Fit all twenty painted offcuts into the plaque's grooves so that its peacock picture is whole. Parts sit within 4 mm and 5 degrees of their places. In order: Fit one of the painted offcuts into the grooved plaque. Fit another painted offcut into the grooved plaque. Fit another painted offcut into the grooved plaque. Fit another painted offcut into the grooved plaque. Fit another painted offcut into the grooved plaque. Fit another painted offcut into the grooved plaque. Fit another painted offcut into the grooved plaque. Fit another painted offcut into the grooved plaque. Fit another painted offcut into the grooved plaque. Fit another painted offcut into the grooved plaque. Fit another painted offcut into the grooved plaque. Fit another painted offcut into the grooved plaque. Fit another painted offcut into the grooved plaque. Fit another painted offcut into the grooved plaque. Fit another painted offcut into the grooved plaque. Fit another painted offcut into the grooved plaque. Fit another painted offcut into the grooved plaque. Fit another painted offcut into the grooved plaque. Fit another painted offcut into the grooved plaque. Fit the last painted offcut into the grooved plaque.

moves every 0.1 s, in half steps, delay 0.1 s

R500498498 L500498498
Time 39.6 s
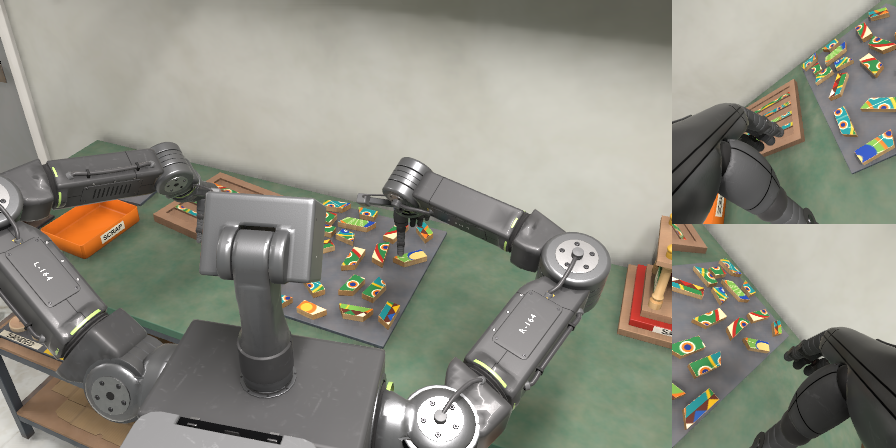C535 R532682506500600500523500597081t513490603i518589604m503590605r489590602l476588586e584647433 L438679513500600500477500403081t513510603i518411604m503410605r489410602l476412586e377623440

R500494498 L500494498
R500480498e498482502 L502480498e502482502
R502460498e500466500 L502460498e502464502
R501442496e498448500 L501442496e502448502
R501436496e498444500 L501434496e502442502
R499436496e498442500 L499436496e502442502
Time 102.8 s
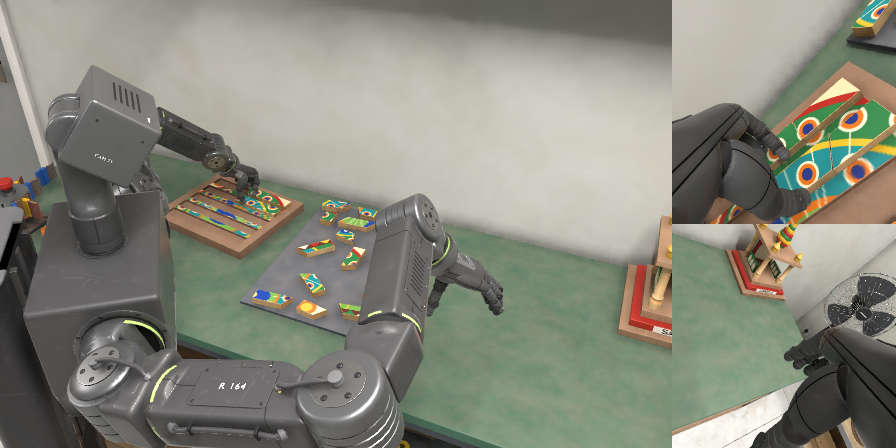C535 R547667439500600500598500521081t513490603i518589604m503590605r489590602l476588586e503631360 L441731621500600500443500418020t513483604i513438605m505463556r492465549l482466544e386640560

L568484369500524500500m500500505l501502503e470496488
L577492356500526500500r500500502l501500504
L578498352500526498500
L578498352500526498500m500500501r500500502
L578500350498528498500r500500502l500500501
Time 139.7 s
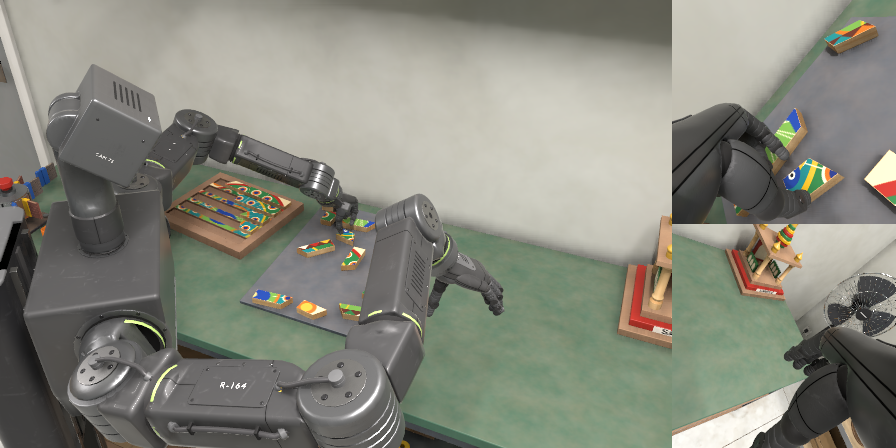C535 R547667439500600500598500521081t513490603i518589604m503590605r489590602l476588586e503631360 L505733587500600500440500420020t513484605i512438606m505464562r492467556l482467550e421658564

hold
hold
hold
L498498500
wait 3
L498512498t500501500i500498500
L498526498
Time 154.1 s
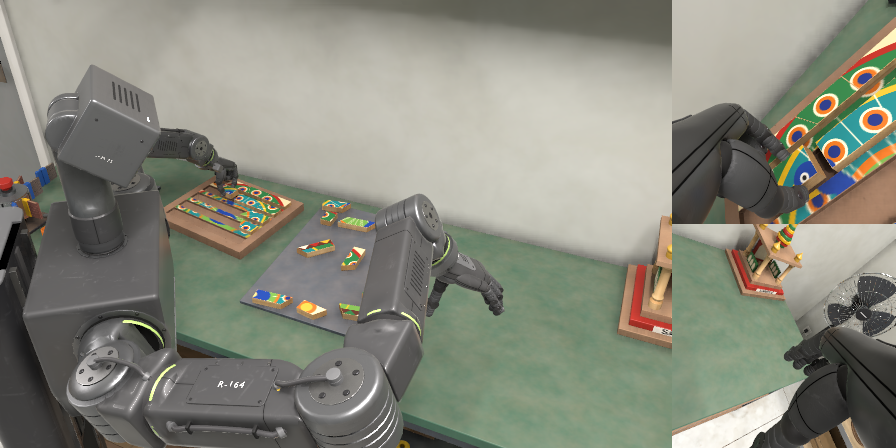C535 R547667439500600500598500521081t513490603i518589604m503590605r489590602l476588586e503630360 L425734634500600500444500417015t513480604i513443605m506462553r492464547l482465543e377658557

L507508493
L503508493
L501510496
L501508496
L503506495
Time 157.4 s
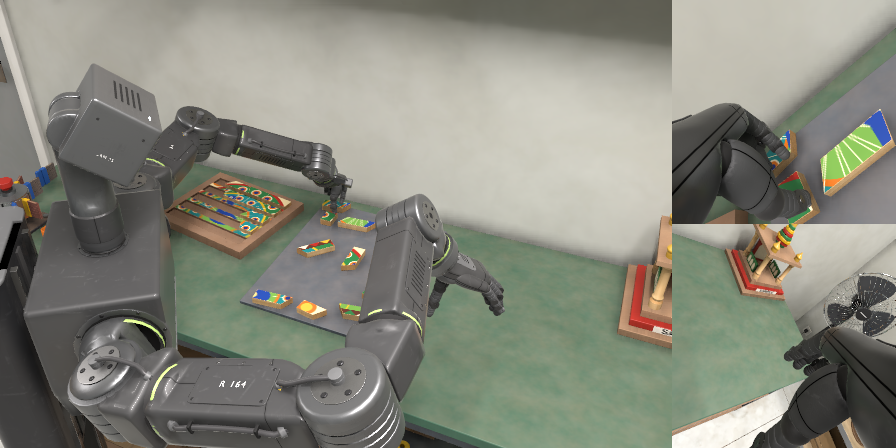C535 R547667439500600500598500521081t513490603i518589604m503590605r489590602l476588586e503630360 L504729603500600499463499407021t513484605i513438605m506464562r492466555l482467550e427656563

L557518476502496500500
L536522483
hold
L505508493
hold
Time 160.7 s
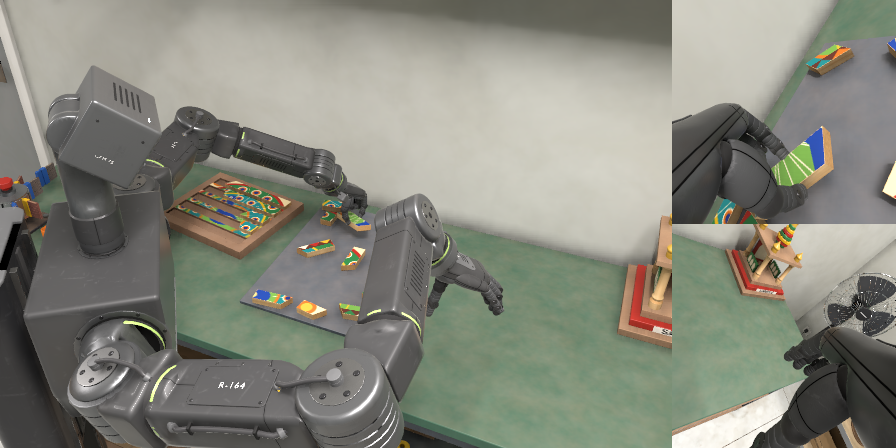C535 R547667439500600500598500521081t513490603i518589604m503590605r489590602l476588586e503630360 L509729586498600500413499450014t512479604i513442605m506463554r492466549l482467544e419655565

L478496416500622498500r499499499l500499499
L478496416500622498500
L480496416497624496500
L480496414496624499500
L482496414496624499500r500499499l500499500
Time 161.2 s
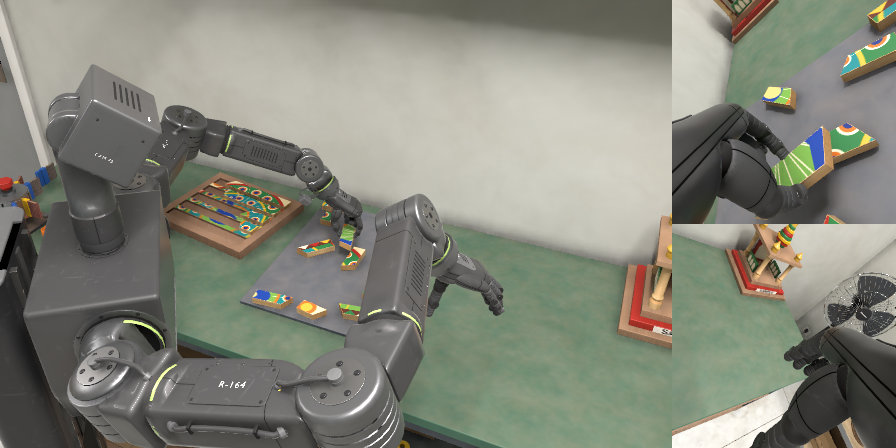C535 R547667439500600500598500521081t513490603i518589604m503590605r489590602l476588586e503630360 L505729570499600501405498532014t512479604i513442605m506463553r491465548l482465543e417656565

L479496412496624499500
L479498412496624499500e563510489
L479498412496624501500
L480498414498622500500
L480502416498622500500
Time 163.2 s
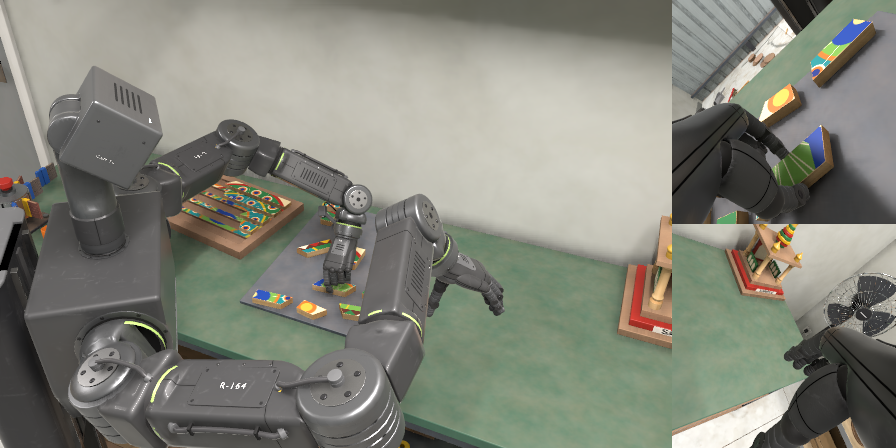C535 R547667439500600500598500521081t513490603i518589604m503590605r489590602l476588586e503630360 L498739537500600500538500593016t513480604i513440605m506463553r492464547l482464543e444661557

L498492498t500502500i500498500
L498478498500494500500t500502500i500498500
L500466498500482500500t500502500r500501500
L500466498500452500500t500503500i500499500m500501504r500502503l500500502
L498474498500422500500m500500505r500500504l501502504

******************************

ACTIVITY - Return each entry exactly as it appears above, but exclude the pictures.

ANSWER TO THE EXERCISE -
Fit all twenty painted offcuts into the plaque's grooves so that its peacock picture is whole. Parts sit within 4 mm and 5 degrees of their places. In order: Fit one of the painted offcuts into the grooved plaque. Fit another painted offcut into the grooved plaque. Fit another painted offcut into the grooved plaque. Fit another painted offcut into the grooved plaque. Fit another painted offcut into the grooved plaque. Fit another painted offcut into the grooved plaque. Fit another painted offcut into the grooved plaque. Fit another painted offcut into the grooved plaque. Fit another painted offcut into the grooved plaque. Fit another painted offcut into the grooved plaque. Fit another painted offcut into the grooved plaque. Fit another painted offcut into the grooved plaque. Fit another painted offcut into the grooved plaque. Fit another painted offcut into the grooved plaque. Fit another painted offcut into the grooved plaque. Fit another painted offcut into the grooved plaque. Fit another painted offcut into the grooved plaque. Fit another painted offcut into the grooved plaque. Fit another painted offcut into the grooved plaque. Fit the last painted offcut into the grooved plaque.

moves every 0.1 s, in half steps, delay 0.1 s

R500498498 L500498498
Time 39.6 s
C535 R532682506500600500523500597081t513490603i518589604m503590605r489590602l476588586e584647433 L438679513500600500477500403081t513510603i518411604m503410605r489410602l476412586e377623440

R500494498 L500494498
R500480498e498482502 L502480498e502482502
R502460498e500466500 L502460498e502464502
R501442496e498448500 L501442496e502448502
R501436496e498444500 L501434496e502442502
R499436496e498442500 L499436496e502442502
Time 102.8 s
C535 R547667439500600500598500521081t513490603i518589604m503590605r489590602l476588586e503631360 L441731621500600500443500418020t513483604i513438605m505463556r492465549l482466544e386640560

L568484369500524500500m500500505l501502503e470496488
L577492356500526500500r500500502l501500504
L578498352500526498500
L578498352500526498500m500500501r500500502
L578500350498528498500r500500502l500500501
Time 139.7 s
C535 R547667439500600500598500521081t513490603i518589604m503590605r489590602l476588586e503631360 L505733587500600500440500420020t513484605i512438606m505464562r492467556l482467550e421658564

hold
hold
hold
L498498500
wait 3
L498512498t500501500i500498500
L498526498
Time 154.1 s
C535 R547667439500600500598500521081t513490603i518589604m503590605r489590602l476588586e503630360 L425734634500600500444500417015t513480604i513443605m506462553r492464547l482465543e377658557

L507508493
L503508493
L501510496
L501508496
L503506495
Time 157.4 s
C535 R547667439500600500598500521081t513490603i518589604m503590605r489590602l476588586e503630360 L504729603500600499463499407021t513484605i513438605m506464562r492466555l482467550e427656563

L557518476502496500500
L536522483
hold
L505508493
hold
Time 160.7 s
C535 R547667439500600500598500521081t513490603i518589604m503590605r489590602l476588586e503630360 L509729586498600500413499450014t512479604i513442605m506463554r492466549l482467544e419655565

L478496416500622498500r499499499l500499499
L478496416500622498500
L480496416497624496500
L480496414496624499500
L482496414496624499500r500499499l500499500
Time 161.2 s
C535 R547667439500600500598500521081t513490603i518589604m503590605r489590602l476588586e503630360 L505729570499600501405498532014t512479604i513442605m506463553r491465548l482465543e417656565

L479496412496624499500
L479498412496624499500e563510489
L479498412496624501500
L480498414498622500500
L480502416498622500500
Time 163.2 s
C535 R547667439500600500598500521081t513490603i518589604m503590605r489590602l476588586e503630360 L498739537500600500538500593016t513480604i513440605m506463553r492464547l482464543e444661557

L498492498t500502500i500498500
L498478498500494500500t500502500i500498500
L500466498500482500500t500502500r500501500
L500466498500452500500t500503500i500499500m500501504r500502503l500500502
L498474498500422500500m500500505r500500504l501502504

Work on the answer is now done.